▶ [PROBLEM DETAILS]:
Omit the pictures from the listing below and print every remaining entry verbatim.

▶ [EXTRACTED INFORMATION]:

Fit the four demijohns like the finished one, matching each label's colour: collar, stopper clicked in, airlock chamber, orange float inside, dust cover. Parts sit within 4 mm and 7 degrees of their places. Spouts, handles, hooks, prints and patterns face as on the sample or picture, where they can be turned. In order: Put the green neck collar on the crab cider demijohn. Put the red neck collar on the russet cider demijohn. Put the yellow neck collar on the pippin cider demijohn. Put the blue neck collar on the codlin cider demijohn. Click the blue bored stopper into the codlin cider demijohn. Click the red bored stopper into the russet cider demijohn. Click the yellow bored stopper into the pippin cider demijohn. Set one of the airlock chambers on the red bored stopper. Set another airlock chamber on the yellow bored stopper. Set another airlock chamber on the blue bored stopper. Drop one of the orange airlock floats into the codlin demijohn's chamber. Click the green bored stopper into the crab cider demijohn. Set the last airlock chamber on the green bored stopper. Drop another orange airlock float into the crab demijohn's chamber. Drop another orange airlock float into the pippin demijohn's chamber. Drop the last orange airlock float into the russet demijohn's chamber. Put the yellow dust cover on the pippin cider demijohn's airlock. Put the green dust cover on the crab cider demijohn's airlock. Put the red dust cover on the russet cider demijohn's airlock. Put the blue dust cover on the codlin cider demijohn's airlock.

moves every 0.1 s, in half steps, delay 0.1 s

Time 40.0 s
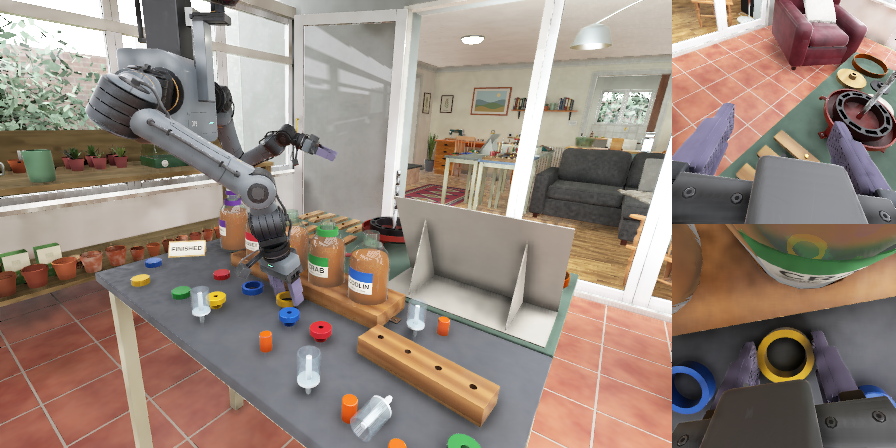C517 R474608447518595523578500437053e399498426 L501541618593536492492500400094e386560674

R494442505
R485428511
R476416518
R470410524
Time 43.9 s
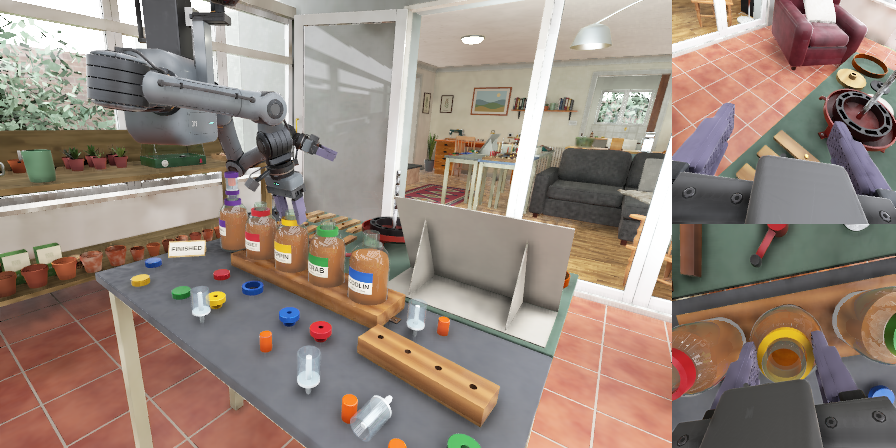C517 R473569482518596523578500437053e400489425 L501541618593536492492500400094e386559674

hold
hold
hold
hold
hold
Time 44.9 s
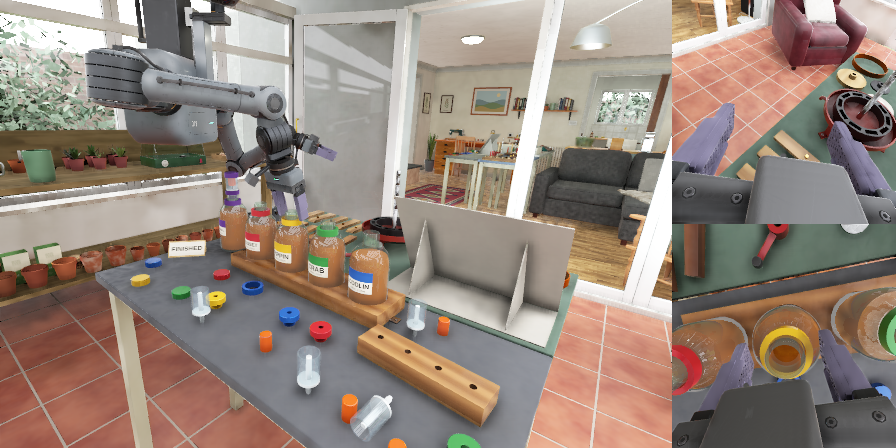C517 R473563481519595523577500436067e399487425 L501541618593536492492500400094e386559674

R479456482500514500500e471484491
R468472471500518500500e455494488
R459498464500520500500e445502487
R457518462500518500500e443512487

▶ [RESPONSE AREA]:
Fit the four demijohns like the finished one, matching each label's colour: collar, stopper clicked in, airlock chamber, orange float inside, dust cover. Parts sit within 4 mm and 7 degrees of their places. Spouts, handles, hooks, prints and patterns face as on the sample or picture, where they can be turned. In order: Put the green neck collar on the crab cider demijohn. Put the red neck collar on the russet cider demijohn. Put the yellow neck collar on the pippin cider demijohn. Put the blue neck collar on the codlin cider demijohn. Click the blue bored stopper into the codlin cider demijohn. Click the red bored stopper into the russet cider demijohn. Click the yellow bored stopper into the pippin cider demijohn. Set one of the airlock chambers on the red bored stopper. Set another airlock chamber on the yellow bored stopper. Set another airlock chamber on the blue bored stopper. Drop one of the orange airlock floats into the codlin demijohn's chamber. Click the green bored stopper into the crab cider demijohn. Set the last airlock chamber on the green bored stopper. Drop another orange airlock float into the crab demijohn's chamber. Drop another orange airlock float into the pippin demijohn's chamber. Drop the last orange airlock float into the russet demijohn's chamber. Put the yellow dust cover on the pippin cider demijohn's airlock. Put the green dust cover on the crab cider demijohn's airlock. Put the red dust cover on the russet cider demijohn's airlock. Put the blue dust cover on the codlin cider demijohn's airlock.

moves every 0.1 s, in half steps, delay 0.1 s

Time 40.0 s
C517 R474608447518595523578500437053e399498426 L501541618593536492492500400094e386560674

R494442505
R485428511
R476416518
R470410524
Time 43.9 s
C517 R473569482518596523578500437053e400489425 L501541618593536492492500400094e386559674

hold
hold
hold
hold
hold
Time 44.9 s
C517 R473563481519595523577500436067e399487425 L501541618593536492492500400094e386559674

R479456482500514500500e471484491
R468472471500518500500e455494488
R459498464500520500500e445502487
R457518462500518500500e443512487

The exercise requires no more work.